Muitas vozes se ergueram na altura contra o que consideramos um atentado grave ao Serviço Nacional de Saúde, ao seu espírito, de serviço público tendencialmente gratuito. Dessas vozes avultou, como seria de esperar, a do próprio criador do SNS, o Dr. António Arnaut. A nossa Associação, a Associação Portuguesa dos Médicos de Carreira Hospitalar, foi das organizações médicas que criticaram a criação daquelas taxas, e den-tre elas a que se bateu duma maneira empenhada, persistente, lógica, convicta, pela sua revogação, chegando ao ponto de apresentar uma queixa no Provedor de Justiça, solicitando-lhe a intervenção no sentido de dirigir ao Tribunal Constitucional um pedido de fiscalização constitucional daquela medida. Devo dizer que ficámos sem resposta, nem sim nem não. Silêncio.
Pela minha boca, enquanto Presidente, e pela de outros colegas, em diversas ocasiões, a Associação dos Médicos de Carreira Hospitalar fez largamente saber que não concordava com o pagamento que era exigido daquela maneira aos doentes internados e operados nos hospitais, e que até foi apresentado como uma medida para levar os médicos a dar-lhes alta mais depressa, por razões económicas. Vários artigos foram escritos por nós e publicados neste jornal e em revistas médicas, artigos que os jornais nacionais generalistas, note-se, persistentemente se recusaram a aceitar.

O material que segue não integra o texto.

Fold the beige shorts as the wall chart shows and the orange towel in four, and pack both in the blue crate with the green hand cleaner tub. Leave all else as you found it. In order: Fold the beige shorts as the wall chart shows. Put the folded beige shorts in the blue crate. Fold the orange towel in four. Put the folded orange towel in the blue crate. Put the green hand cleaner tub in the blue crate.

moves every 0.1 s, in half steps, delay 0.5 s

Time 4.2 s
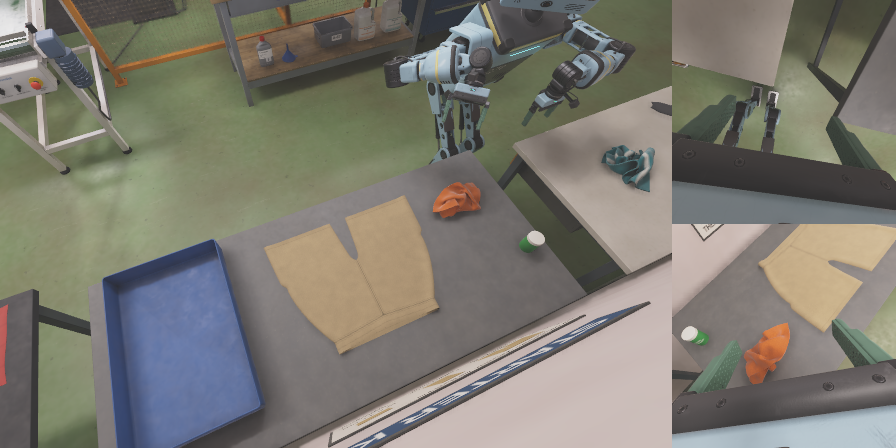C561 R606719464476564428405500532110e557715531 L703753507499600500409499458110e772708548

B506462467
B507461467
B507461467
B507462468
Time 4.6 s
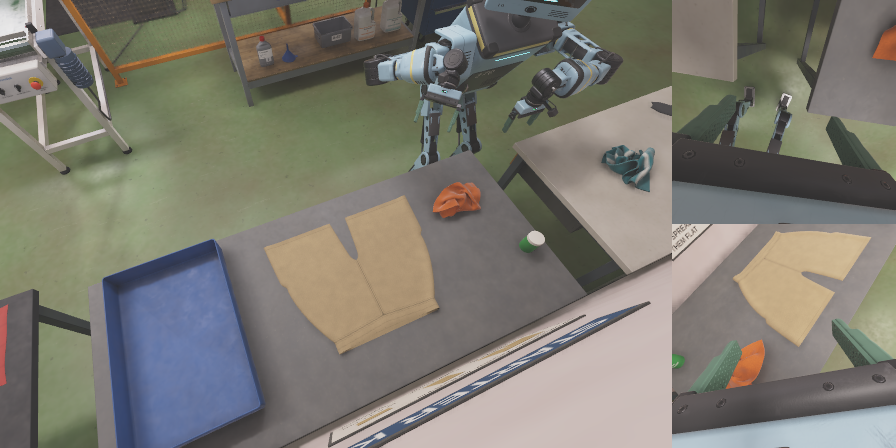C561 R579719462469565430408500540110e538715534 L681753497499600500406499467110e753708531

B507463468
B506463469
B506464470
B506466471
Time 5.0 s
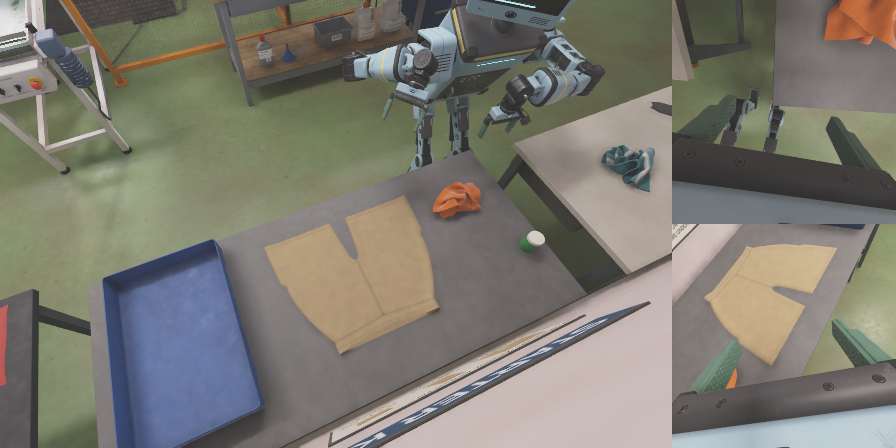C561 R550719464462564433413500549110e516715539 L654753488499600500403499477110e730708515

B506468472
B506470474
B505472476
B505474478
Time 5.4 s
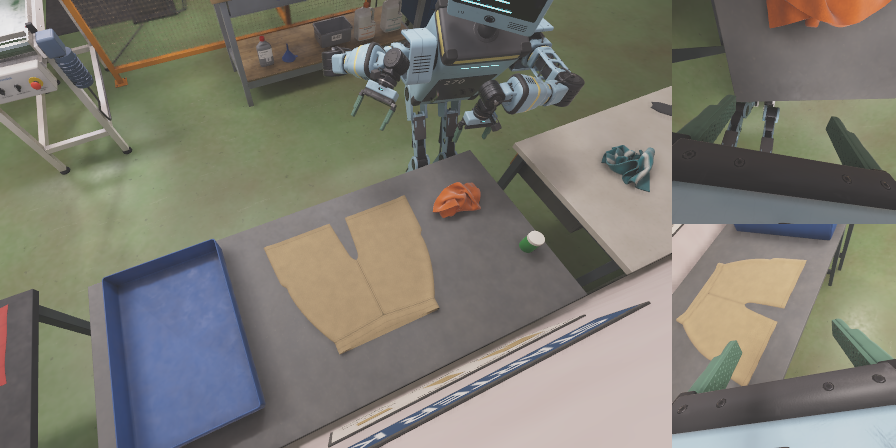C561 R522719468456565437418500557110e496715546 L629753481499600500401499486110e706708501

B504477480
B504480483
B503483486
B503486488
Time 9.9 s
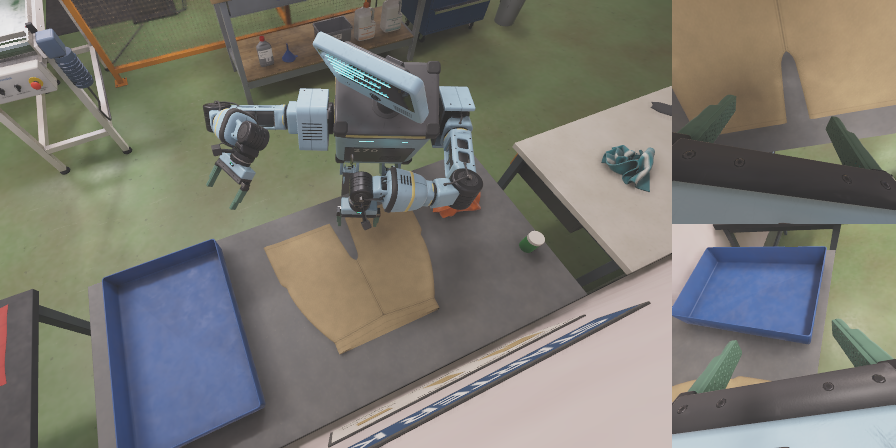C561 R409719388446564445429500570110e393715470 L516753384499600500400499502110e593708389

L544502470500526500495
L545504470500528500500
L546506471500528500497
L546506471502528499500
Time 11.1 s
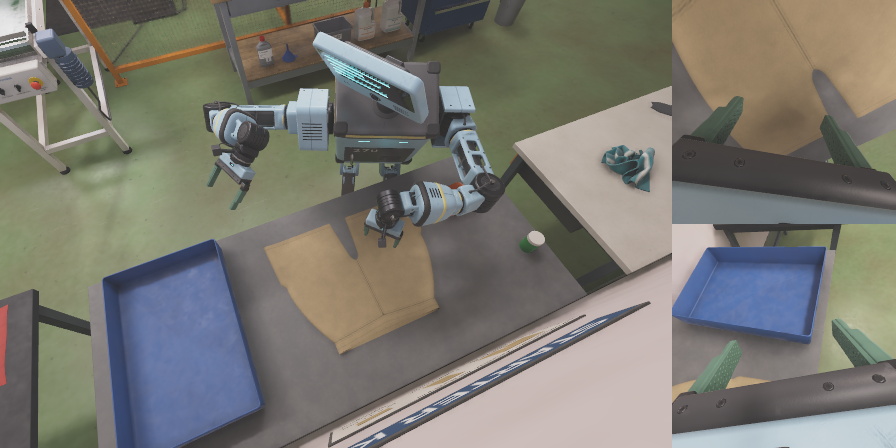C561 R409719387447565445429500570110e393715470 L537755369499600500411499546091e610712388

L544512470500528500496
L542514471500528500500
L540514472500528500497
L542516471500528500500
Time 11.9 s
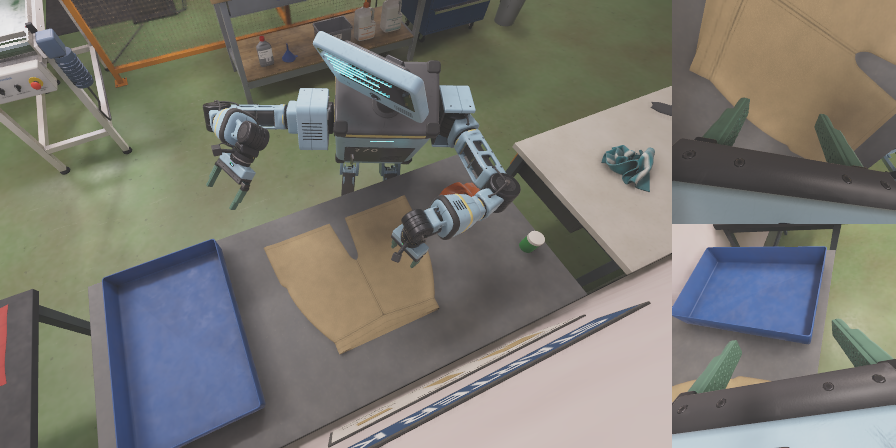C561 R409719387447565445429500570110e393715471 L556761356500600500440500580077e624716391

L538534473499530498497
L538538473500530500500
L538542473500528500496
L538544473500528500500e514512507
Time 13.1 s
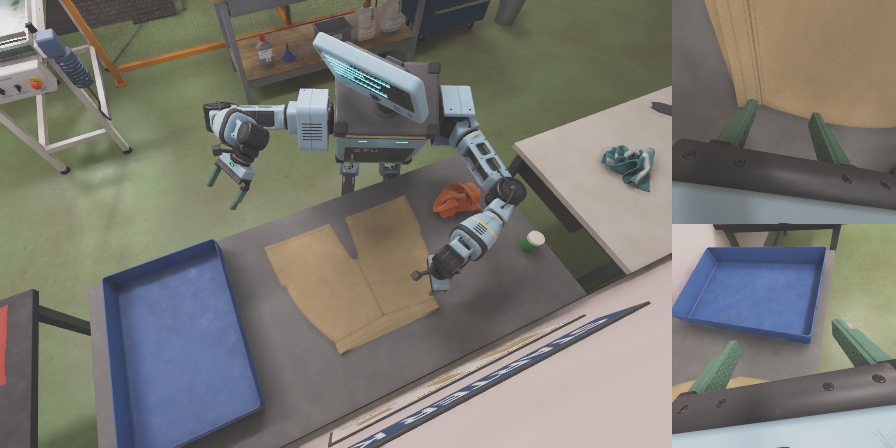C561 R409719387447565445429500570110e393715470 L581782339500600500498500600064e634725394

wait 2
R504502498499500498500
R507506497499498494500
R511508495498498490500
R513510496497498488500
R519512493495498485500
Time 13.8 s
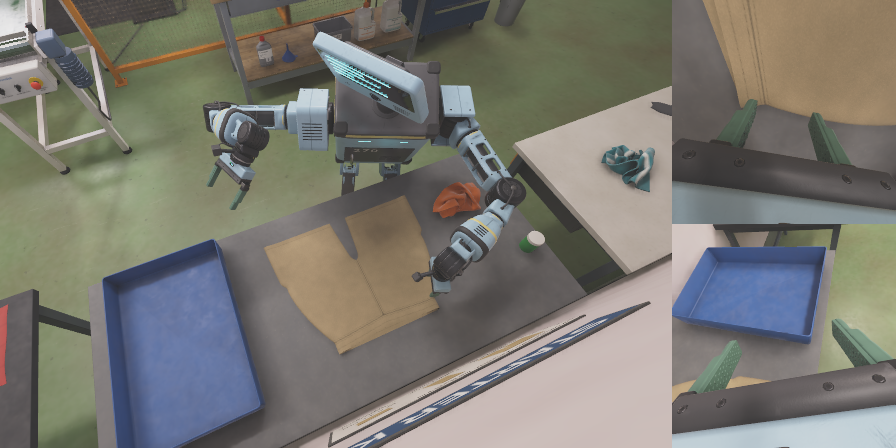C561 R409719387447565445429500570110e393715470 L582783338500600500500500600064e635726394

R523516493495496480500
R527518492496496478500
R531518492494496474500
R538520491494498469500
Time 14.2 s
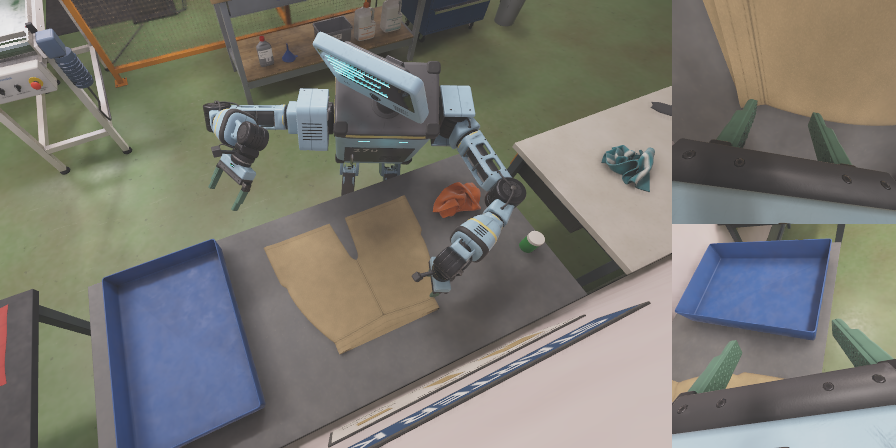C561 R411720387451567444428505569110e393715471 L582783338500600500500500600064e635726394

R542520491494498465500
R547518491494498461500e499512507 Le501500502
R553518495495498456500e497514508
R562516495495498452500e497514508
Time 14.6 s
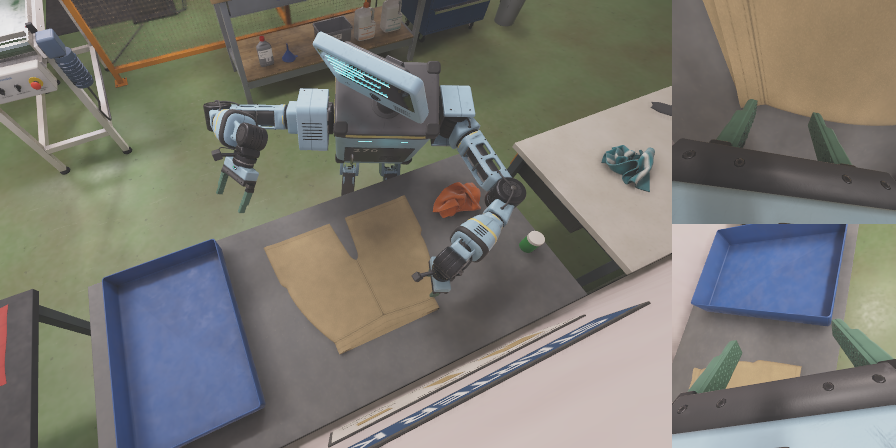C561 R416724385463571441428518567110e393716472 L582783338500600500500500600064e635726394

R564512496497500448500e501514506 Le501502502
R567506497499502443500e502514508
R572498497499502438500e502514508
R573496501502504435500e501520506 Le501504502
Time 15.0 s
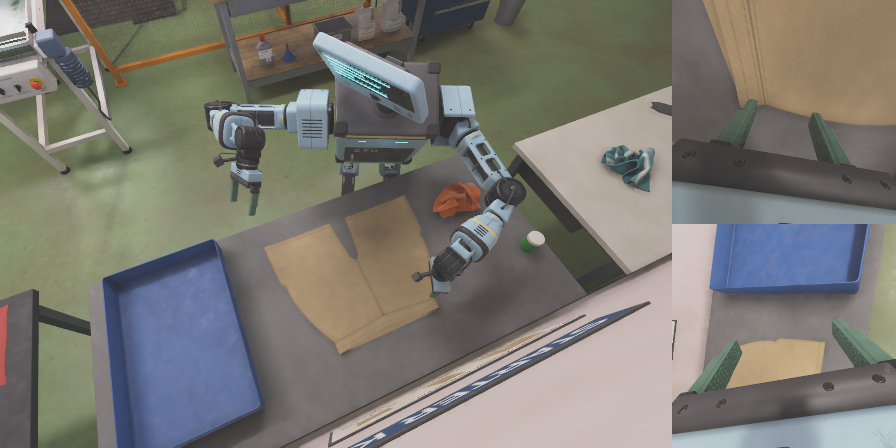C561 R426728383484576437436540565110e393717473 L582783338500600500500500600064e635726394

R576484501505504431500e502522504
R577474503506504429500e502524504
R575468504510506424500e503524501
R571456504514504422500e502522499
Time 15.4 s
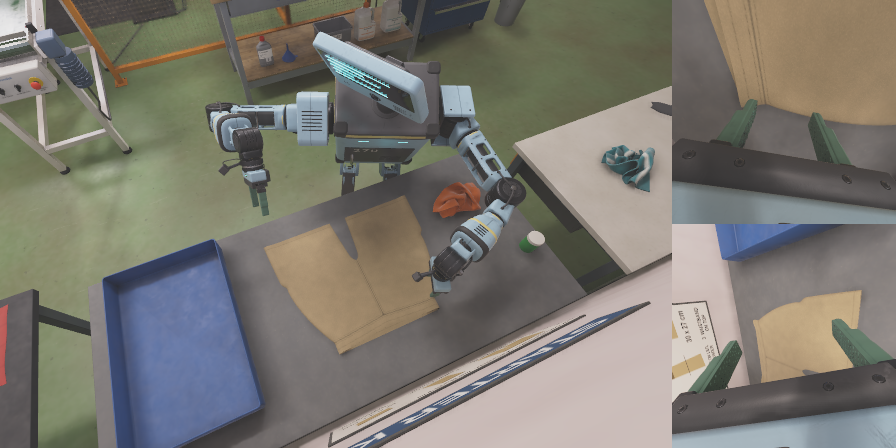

Dizem que o tempo é a grande solução. Quantos cheios de razão passam uma vida à espera que o tempo se encarregue de lha dar! Às vezes tarde demais, para eles ou para que não haja entretanto prejuízos severos que precisarão de muito mais tempo e muito esforço para serem recuperados. Não há na vida nada irreparável, mas há coisas muito difíceis de reparar.
Do que se tem passado nos nossos hospitais nos últimos anos, estas taxas moderadoras eram o mais fácil de corrigir: basta um despacho a anular outro despacho. Mas estão longe de ser o mais importante. Queremos, no entanto, acreditar que é um começo, por alguém que saberá ver pelos seus olhos o que vem acontecendo e através disso antever o futuro que se perspectiva. E que obriga seguramente a rever o presente.
As mudanças introduzidas na gestão dos hospitais EPE levaram a uma desestruturação clínica estabelecida, institucional, através duma teia de medidas artificiosamente construída e que precisará de algum trabalho e coragem política para desfazer, mesmo nesta Legislatura. A gestão clínica dos hospitais, condição absoluta para se tirar o maior proveito e rendimento possíveis das instituições hospitalares, foi secundarizada, entregue a quem as administrações entenderam, por razões por que elas serão responsáveis, e que contribuíu muitas vezes para aquela mesma secundarização. As carreiras médicas foram retiradas dos hospitais, mantendo-se os graus com responsabilidades crescentes mas podendo ser, e sendo, os mais diferenciados chefiados pelos menos diferenciados. Numa desierarquização que se reflectiu – e tinha de reflectir, e se irá reflectir mais – na saída de muitos dos mais experientes dos hospitais, por reforma antecipada, ou para a actividade privada, e no desinteresse dos que vão ficando, limitando-se a cumprir o que está contratualizado, como agora se diz, de acordo com o pagamento previamente estabelecido. O estímulo para a progressão científica está moribundo, a formação é um "fait divers" no dia a dia dos trabalhadores médicos, muitos deles contratados por objectivos, à peça ou à hora, segundo critérios os mais variados.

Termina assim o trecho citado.